Vendredi 12 juin, l’Association d’aide à domicile en milieu rural (ADMR) de Saint-Chef ""tenait son assemblée générale à Salagnon, au milieu de l’exposition de peinture de l’artiste Mica. La réunion était animée par Claude Sylvain, présidente locale de l’ADMR des Balmes Dauphinoises. On notait la présence de Gilbert Durand, président de la Communauté de communes et maire de Salagnon, de Louis Bally (1er adjoint à Saint-Marcel-Bel-Accueil représentant le maire Aurélien Blanc), d’Arlette Mandron (adjointe à Saint-Chef déléguée aux affaires sociales et à la santé représentant le maire Noël Rolland), de membres du CCAS et de quelques personnels de l’association. Alain Moyne-Bressand, député-maire de Crémieu, est également passé rendre une petite visite aux bénévoles de l’ADMR afin de les encourager dans leur mission de services à la personne.
Le maintien à domicile constitue une priorité pour bien des aînés, soucieux de conserver leurs repères, surtout lorsque l’autonomie se réduit. C’est aussi un objectif pour les financeurs de la “dépendance”, le nombre de places en établissement étant limité même si beaucoup a été fait ces dernières années. La présidente rappelait ainsi que dans nos campagnes, l’association qui symbolise le maintien à domicile des personnes âgées est bien l’ADMR.
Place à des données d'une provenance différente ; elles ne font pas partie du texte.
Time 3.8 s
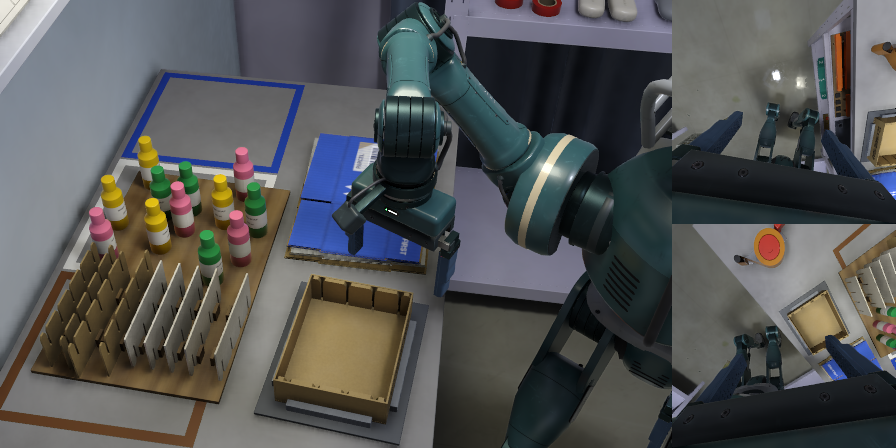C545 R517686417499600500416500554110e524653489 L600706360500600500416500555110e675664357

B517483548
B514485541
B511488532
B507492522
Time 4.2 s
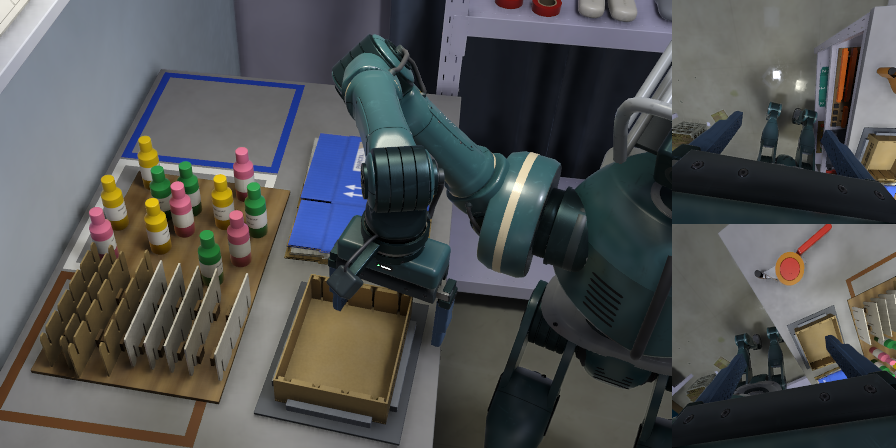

L’association intervient sur les communes de Montcarra, Saint-Chef, Saint-Hilaire-de-Brens, Saint-Marcel-Bel-Accueil, Salagnon, Trept, Vénérieu et Vignieu. Le bilan de l’année 2014 est satisfaisant. Malgré le vieillissement de la population et les contraintes financières, l’ADMR des Balmes Dauphinoises a relevé le défi puisqu’elle affiche un bilan positif de 2 594 euros. La présidente Claude Sylvain était pleinement satisfaite de ce résultat. Elle indiquait : «C’est ma troisième assemblée générale en tant que présidente et j’en profite pour vous renouveler mes remerciements, puisque l’année dernière, à la même époque, vous avez bien voulu m’accorder de nouveau votre confiance. Je savais que le travail à accomplir serait ardu car nous devions retrouver une certaine autonomie financière. C’est chose faite. La marge de manœuvre est faible, mais nous allons tenir le cap.» En quelques chiffres, l’ADMR des Balmes Dauphinoises intervient auprès de 108 bénéficiaires. Elle compte 23 salariées et six bénévoles.

2014, une belle année
""Autre bonne nouvelle, l’ADMR des Balmes Dauphinoises a obtenu la “Certification AFNOR” en 2014. La présidente expliquait : «Etre dans une démarche qualité, c’est s’interroger sur ses pratiques, les écrire, les partager, les mettre en application, vérifier leur mise en œuvre et les faire évoluer, avec toujours pour but final d’améliorer le service rendu au client et donc sa satisfaction. Sa-chez que ce label est le fruit d’une démarche active et volontaire qui reconnaît l’engagement et le professionnalisme des équipes. Nous en sommes très fiers. L’année 2014 aura été une grande année puisqu’en parallèle, nous nous sommes pleinement intégrés au territoire en modifiant notre appellation, l’ADMR de Saint-Chef devenant l’ADMR des Balmes Dauphinoises.»
Claude Sylvain en profitait également pour rappeler qu’à ce jour, seules les communes de Salagnon, Saint-Chef et Saint-Marcel-Bel-Accueil soutiennent l’association. Elle détaillait : «Deux le font financièrement par l’intermédiaire d’une subvention, tandis que la commune de Saint-Chef met un gracieusement un local à notre disposition. Elle prend aussi à sa charge l’eau et l’électricité. Encore une fois, je remercie les élus. Je n’oublierai pas de citer le Conseil Départemental, qui nous a alloués une subvention de 400 euros en 2014. Très prochainement, nous allons nous rapprocher des nouveaux élus afin de leur présenter notre association, nos projets et nos besoins.»
La vice-présidente, Solange Bouvier, commentait ensuite le rapport financier de l’année écoulée. C’est ensuite Nicole Baillaud qui donnait lecture du rapport d’activités du “Service Famille”. Pour cette année 2015, l’ADMR des Balmes Dauphinoises a l’ambition de recruter des bénévoles supplémentaires. Le défi est ambitieux lorsque l’on sait que de nos jours, le bénévolat s’essouffle un peu. A l’issue de la réunion, les discussions se poursuivaient à bâtons rompus.